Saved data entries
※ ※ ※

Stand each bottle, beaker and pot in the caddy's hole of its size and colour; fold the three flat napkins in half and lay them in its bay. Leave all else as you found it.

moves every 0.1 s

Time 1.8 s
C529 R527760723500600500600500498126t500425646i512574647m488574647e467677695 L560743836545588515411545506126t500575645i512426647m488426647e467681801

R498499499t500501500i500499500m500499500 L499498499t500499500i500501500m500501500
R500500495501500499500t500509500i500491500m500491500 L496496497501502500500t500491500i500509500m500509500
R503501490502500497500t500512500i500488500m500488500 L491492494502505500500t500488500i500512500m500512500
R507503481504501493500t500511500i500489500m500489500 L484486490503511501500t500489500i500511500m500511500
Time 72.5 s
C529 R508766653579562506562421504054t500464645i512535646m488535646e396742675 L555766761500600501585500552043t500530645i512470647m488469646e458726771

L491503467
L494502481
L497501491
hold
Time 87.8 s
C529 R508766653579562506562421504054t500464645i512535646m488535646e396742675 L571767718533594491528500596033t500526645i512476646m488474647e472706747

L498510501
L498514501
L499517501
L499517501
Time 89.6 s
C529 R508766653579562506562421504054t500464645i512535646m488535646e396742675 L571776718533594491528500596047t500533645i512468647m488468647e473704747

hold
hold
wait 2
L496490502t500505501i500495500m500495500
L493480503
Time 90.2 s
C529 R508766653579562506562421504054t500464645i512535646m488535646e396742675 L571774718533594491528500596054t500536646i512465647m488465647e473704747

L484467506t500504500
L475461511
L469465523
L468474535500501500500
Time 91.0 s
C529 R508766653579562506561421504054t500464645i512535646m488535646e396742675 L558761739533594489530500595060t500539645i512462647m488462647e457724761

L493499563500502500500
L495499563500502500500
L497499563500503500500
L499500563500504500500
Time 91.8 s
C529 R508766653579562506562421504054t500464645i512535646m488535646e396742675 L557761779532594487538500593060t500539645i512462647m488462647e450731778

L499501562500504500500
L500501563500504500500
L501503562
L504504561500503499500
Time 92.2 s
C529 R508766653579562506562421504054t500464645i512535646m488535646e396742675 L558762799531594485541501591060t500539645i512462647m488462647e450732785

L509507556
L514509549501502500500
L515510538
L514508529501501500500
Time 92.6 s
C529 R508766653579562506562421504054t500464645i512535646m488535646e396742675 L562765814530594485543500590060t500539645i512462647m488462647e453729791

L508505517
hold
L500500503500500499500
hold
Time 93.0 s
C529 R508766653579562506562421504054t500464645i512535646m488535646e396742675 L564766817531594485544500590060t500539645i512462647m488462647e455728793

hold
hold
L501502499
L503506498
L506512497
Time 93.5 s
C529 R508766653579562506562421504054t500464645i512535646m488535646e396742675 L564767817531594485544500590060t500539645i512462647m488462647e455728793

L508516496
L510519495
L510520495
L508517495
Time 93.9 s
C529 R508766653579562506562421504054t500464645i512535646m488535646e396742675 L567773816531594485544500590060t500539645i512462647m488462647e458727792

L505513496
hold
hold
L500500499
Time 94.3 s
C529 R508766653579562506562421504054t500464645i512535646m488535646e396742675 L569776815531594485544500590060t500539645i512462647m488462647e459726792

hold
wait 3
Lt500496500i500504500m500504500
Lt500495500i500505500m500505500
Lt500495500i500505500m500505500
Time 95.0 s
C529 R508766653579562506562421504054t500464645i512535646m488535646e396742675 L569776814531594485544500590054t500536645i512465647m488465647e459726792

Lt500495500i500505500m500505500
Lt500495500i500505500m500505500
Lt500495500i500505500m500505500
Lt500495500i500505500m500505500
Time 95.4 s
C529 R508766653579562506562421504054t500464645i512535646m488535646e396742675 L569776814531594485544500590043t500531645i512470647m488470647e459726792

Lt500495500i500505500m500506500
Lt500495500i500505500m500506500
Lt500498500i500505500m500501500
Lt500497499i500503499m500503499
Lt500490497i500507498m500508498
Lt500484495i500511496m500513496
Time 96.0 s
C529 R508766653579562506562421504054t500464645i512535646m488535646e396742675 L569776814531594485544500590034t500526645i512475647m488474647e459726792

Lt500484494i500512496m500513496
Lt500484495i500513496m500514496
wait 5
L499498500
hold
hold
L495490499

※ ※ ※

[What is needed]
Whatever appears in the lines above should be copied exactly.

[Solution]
Stand each bottle, beaker and pot in the caddy's hole of its size and colour; fold the three flat napkins in half and lay them in its bay. Leave all else as you found it.

moves every 0.1 s

Time 1.8 s
C529 R527760723500600500600500498126t500425646i512574647m488574647e467677695 L560743836545588515411545506126t500575645i512426647m488426647e467681801

R498499499t500501500i500499500m500499500 L499498499t500499500i500501500m500501500
R500500495501500499500t500509500i500491500m500491500 L496496497501502500500t500491500i500509500m500509500
R503501490502500497500t500512500i500488500m500488500 L491492494502505500500t500488500i500512500m500512500
R507503481504501493500t500511500i500489500m500489500 L484486490503511501500t500489500i500511500m500511500
Time 72.5 s
C529 R508766653579562506562421504054t500464645i512535646m488535646e396742675 L555766761500600501585500552043t500530645i512470647m488469646e458726771

L491503467
L494502481
L497501491
hold
Time 87.8 s
C529 R508766653579562506562421504054t500464645i512535646m488535646e396742675 L571767718533594491528500596033t500526645i512476646m488474647e472706747

L498510501
L498514501
L499517501
L499517501
Time 89.6 s
C529 R508766653579562506562421504054t500464645i512535646m488535646e396742675 L571776718533594491528500596047t500533645i512468647m488468647e473704747

hold
hold
wait 2
L496490502t500505501i500495500m500495500
L493480503
Time 90.2 s
C529 R508766653579562506562421504054t500464645i512535646m488535646e396742675 L571774718533594491528500596054t500536646i512465647m488465647e473704747

L484467506t500504500
L475461511
L469465523
L468474535500501500500
Time 91.0 s
C529 R508766653579562506561421504054t500464645i512535646m488535646e396742675 L558761739533594489530500595060t500539645i512462647m488462647e457724761

L493499563500502500500
L495499563500502500500
L497499563500503500500
L499500563500504500500
Time 91.8 s
C529 R508766653579562506562421504054t500464645i512535646m488535646e396742675 L557761779532594487538500593060t500539645i512462647m488462647e450731778

L499501562500504500500
L500501563500504500500
L501503562
L504504561500503499500
Time 92.2 s
C529 R508766653579562506562421504054t500464645i512535646m488535646e396742675 L558762799531594485541501591060t500539645i512462647m488462647e450732785

L509507556
L514509549501502500500
L515510538
L514508529501501500500
Time 92.6 s
C529 R508766653579562506562421504054t500464645i512535646m488535646e396742675 L562765814530594485543500590060t500539645i512462647m488462647e453729791

L508505517
hold
L500500503500500499500
hold
Time 93.0 s
C529 R508766653579562506562421504054t500464645i512535646m488535646e396742675 L564766817531594485544500590060t500539645i512462647m488462647e455728793

hold
hold
L501502499
L503506498
L506512497
Time 93.5 s
C529 R508766653579562506562421504054t500464645i512535646m488535646e396742675 L564767817531594485544500590060t500539645i512462647m488462647e455728793

L508516496
L510519495
L510520495
L508517495
Time 93.9 s
C529 R508766653579562506562421504054t500464645i512535646m488535646e396742675 L567773816531594485544500590060t500539645i512462647m488462647e458727792

L505513496
hold
hold
L500500499
Time 94.3 s
C529 R508766653579562506562421504054t500464645i512535646m488535646e396742675 L569776815531594485544500590060t500539645i512462647m488462647e459726792

hold
wait 3
Lt500496500i500504500m500504500
Lt500495500i500505500m500505500
Lt500495500i500505500m500505500
Time 95.0 s
C529 R508766653579562506562421504054t500464645i512535646m488535646e396742675 L569776814531594485544500590054t500536645i512465647m488465647e459726792

Lt500495500i500505500m500505500
Lt500495500i500505500m500505500
Lt500495500i500505500m500505500
Lt500495500i500505500m500505500
Time 95.4 s
C529 R508766653579562506562421504054t500464645i512535646m488535646e396742675 L569776814531594485544500590043t500531645i512470647m488470647e459726792

Lt500495500i500505500m500506500
Lt500495500i500505500m500506500
Lt500498500i500505500m500501500
Lt500497499i500503499m500503499
Lt500490497i500507498m500508498
Lt500484495i500511496m500513496
Time 96.0 s
C529 R508766653579562506562421504054t500464645i512535646m488535646e396742675 L569776814531594485544500590034t500526645i512475647m488474647e459726792

Lt500484494i500512496m500513496
Lt500484495i500513496m500514496
wait 5
L499498500
hold
hold
L495490499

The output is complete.